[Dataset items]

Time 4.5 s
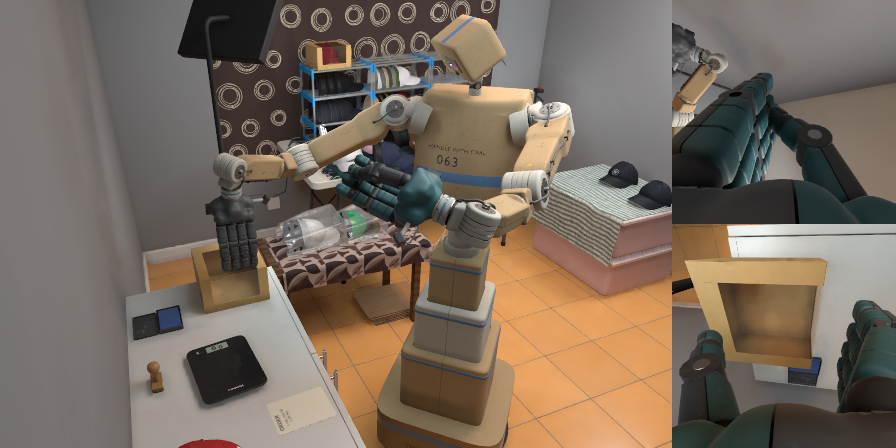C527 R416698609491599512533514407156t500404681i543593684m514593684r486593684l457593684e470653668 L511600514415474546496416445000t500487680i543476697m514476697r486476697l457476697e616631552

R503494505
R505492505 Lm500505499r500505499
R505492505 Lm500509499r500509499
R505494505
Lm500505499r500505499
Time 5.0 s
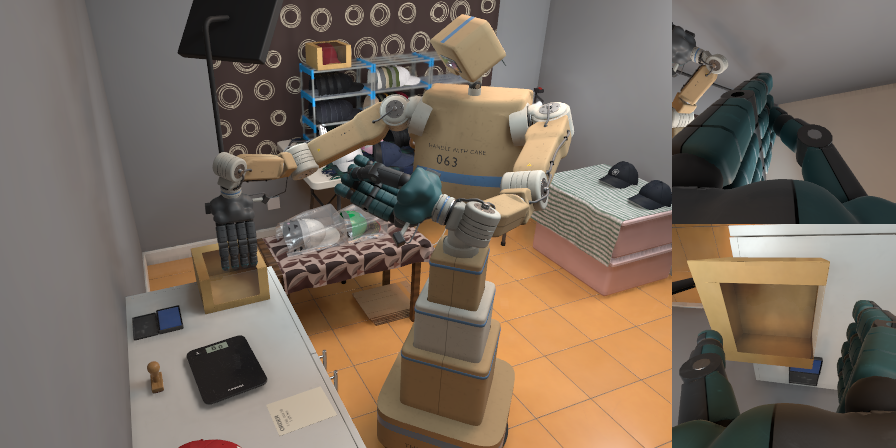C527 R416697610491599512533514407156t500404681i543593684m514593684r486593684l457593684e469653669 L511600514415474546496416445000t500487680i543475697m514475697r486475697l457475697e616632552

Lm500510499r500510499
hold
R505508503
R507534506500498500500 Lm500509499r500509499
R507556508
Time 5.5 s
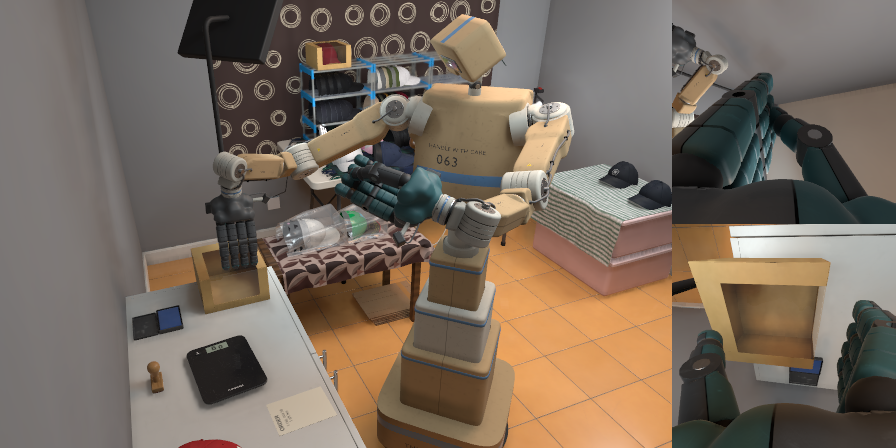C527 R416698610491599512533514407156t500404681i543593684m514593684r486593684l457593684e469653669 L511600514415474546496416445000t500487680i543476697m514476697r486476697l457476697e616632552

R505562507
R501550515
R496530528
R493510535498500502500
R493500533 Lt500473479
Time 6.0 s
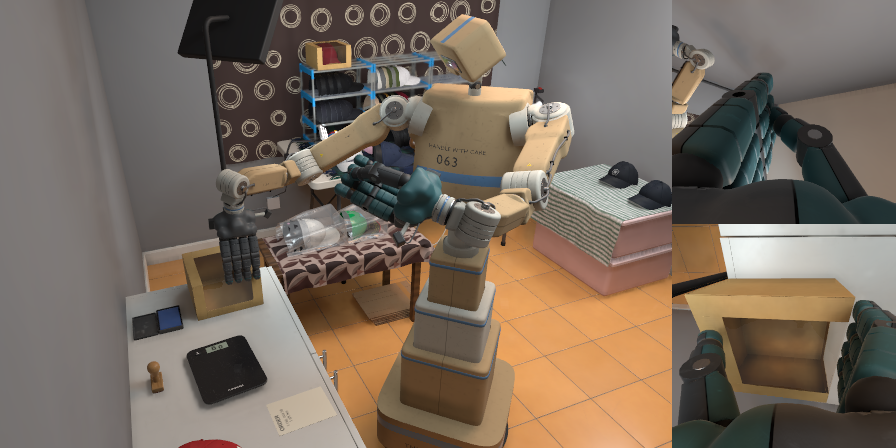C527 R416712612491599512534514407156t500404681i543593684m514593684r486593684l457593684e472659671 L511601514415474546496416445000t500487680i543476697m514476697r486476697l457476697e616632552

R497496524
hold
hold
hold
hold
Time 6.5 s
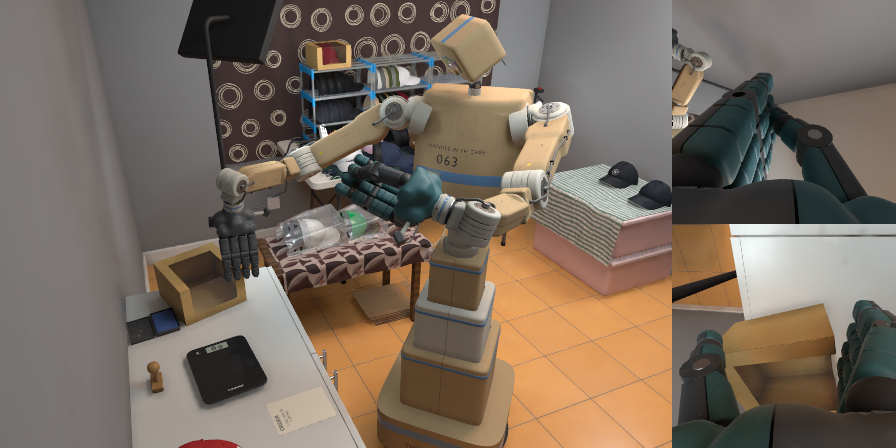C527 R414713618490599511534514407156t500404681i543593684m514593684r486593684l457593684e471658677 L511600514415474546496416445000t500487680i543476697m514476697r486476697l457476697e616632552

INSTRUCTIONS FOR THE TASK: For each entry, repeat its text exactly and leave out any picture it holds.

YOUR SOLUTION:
Time 4.5 s
C527 R416698609491599512533514407156t500404681i543593684m514593684r486593684l457593684e470653668 L511600514415474546496416445000t500487680i543476697m514476697r486476697l457476697e616631552

R503494505
R505492505 Lm500505499r500505499
R505492505 Lm500509499r500509499
R505494505
Lm500505499r500505499
Time 5.0 s
C527 R416697610491599512533514407156t500404681i543593684m514593684r486593684l457593684e469653669 L511600514415474546496416445000t500487680i543475697m514475697r486475697l457475697e616632552

Lm500510499r500510499
hold
R505508503
R507534506500498500500 Lm500509499r500509499
R507556508
Time 5.5 s
C527 R416698610491599512533514407156t500404681i543593684m514593684r486593684l457593684e469653669 L511600514415474546496416445000t500487680i543476697m514476697r486476697l457476697e616632552

R505562507
R501550515
R496530528
R493510535498500502500
R493500533 Lt500473479
Time 6.0 s
C527 R416712612491599512534514407156t500404681i543593684m514593684r486593684l457593684e472659671 L511601514415474546496416445000t500487680i543476697m514476697r486476697l457476697e616632552

R497496524
hold
hold
hold
hold
Time 6.5 s
C527 R414713618490599511534514407156t500404681i543593684m514593684r486593684l457593684e471658677 L511600514415474546496416445000t500487680i543476697m514476697r486476697l457476697e616632552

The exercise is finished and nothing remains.